Cette évolution confirme les velléités hégémoniques syriennes prononcées par le président Assad et que les démentis syriens peinent à occulter. En effet, face au tollé soulevé par les propos belliqueux du président syrien, mettant en garde contre l’éclatement d’une guerre civile au Liban, et souhaitant réformer entièrement le système politique libanais, des sources proches du régime ont tenté de nuancer, affirmant que la Syrie souhaite la déconfessionnalisation politique de toute la région, et non seulement au Liban.

Les Libanais entre dégoût et révolte

En définitive, les Libanais, dégoûtés, n’en veulent pas plus aux Syriens qu’à leurs propres dirigeants. S’ils reconnaissent que la Syrie défend légitimement ses intérêts, ils ne tolèrent pas le comportement de leurs dirigeants qui ont trahi le mandat qui leur a été accordé lors des dernières élections sur la base un projet souverainiste :

Ils en veulent au général Michel Aoun qui vient de fêter le quatrième anniversaire de son alliance avec le Hezbollah (février 2006), alliance qui fut à l’origine de tous les maux de ces dernières années.
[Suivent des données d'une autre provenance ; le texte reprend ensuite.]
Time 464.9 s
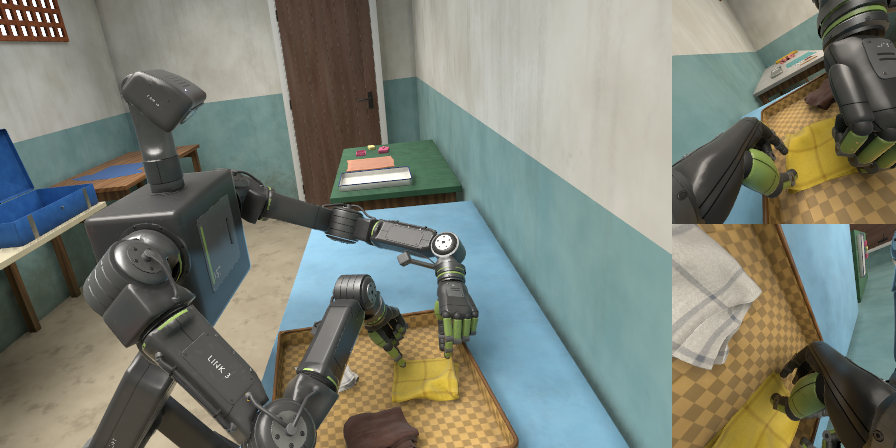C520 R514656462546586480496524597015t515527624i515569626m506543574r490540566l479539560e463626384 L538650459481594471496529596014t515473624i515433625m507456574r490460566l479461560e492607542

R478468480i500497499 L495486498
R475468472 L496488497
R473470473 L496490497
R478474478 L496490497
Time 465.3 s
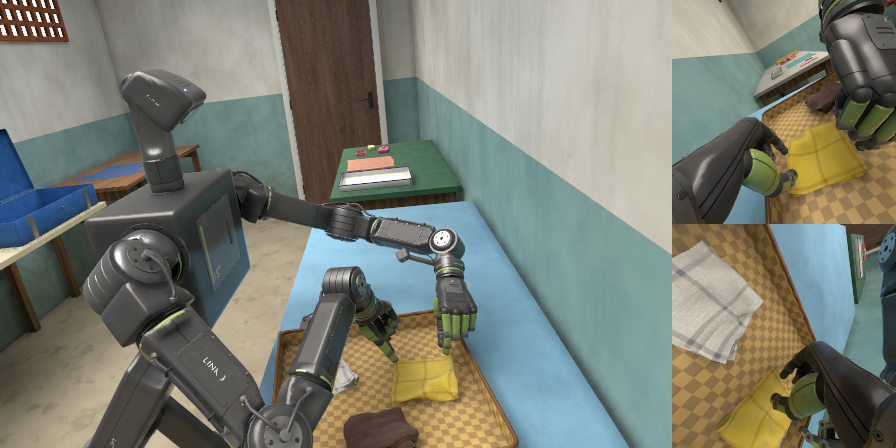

Grâce à Michel Aoun, le Hezbollah a joui d’une couverture chrétienne lui permettant de garder et de « légitimer » son armement ; de provoquer la guerre dévastatrice avec Israël (12 juillet 2006) ; de bloquer la vie politique et économique du Liban avec le sit-in de Beyrouth (décembre 2006 - mai 2008) ; de retarder l’installation du Tribunal international ; d’empêcher les élections présidentielles et de provoquer le vide institutionnel ; d’envahir Beyrouth (mai 2008) et d’obtenir le tiers de blocage dans le gouvernement actuel...

Ils en veulent à Walid Joumblatt, qualifié de girouette qui tourne en fonction du sens du vent. Mais sa popularité serait sur le déclin, même si la féodalité ancestrale lui sert de garantie politique...

Ils en veulent à Saad Hariri, estimant qu’il a capitulé devant l’assassin de son père. Ils craignent que sa visite à Damas ne soit interprétée comme un signe de faiblesse, et qu’elle ne pousse la Syrie à accentuer les pressions pour lui arracher de nouvelles concessions, notamment sur le Tribunal. C’est ce qui semble fait avec Dar Al-Fatwa.

Ils en veulent à Israël et à l’hypocrisie légendaire de ses dirigeants. Pour les Libanais, Tel-Aviv protège la dictature syrienne et maintient la famille Assad au pouvoir depuis 40 ans, en échange de la « paix froide » qui règne sur le Golan. Les deux pays, d’apparence ennemis, ressemblent à une meute d’hyènes qui ne se mordent jamais mais se partagent les proies et les rôles, au détriment de la population syrienne (maintenue sous la dictature) et israélienne (menacée par le terrorisme palestinien, commandité depuis Damas, pour légitimer les politiciens israéliens complices). Pour preuve, les tenants de cette hypothèse s’appuient sur les dernières déclarations de Benyamin Natanyahou destinées à rassurer Damas et à démentir les propos menaçants de son ministre des Affaires étrangères Avigdor Lieberman. Mais cette hypocrisie israélienne finira bien un jour par précipiter la perte de l’Etat hébreu. Car, « à trop jouer avec le feu, Israël se brûlera les doigts. Que fera-t-il le jour où le Hezbollah échappera au contrôle de Damas ? ».

Les Libanais en veulent surtout à Nicolas Sarkozy, accusé de les avoir vendus à son nouvel ami Assad. Mais à cet égard, ils se plaisent à croire que « le président français s’est bien fait avoir ». Ironiques, ils estiment que « non seulement Sarkozy ne sera jamais payé par la Syrie, car Assad a l’habitude de “manger l’appât et de pisser sur l’hameçon”, mais surtout, les Français d’origine libanaise tentent de s’organiser pour faire payer Sarkozy aux prochaines élections ». Enfin, avec une note d’humour noir, ils se racontent l’anecdote du moment : « le président français, en manque d’expériences diplomatiques, a misé sur le plus mauvais cheval en Orient. Ce n’est pas parce que Bachar Al-Assad a un long cou et de petites oreilles qu’il est nécessairement le meilleur cheval pur sang ».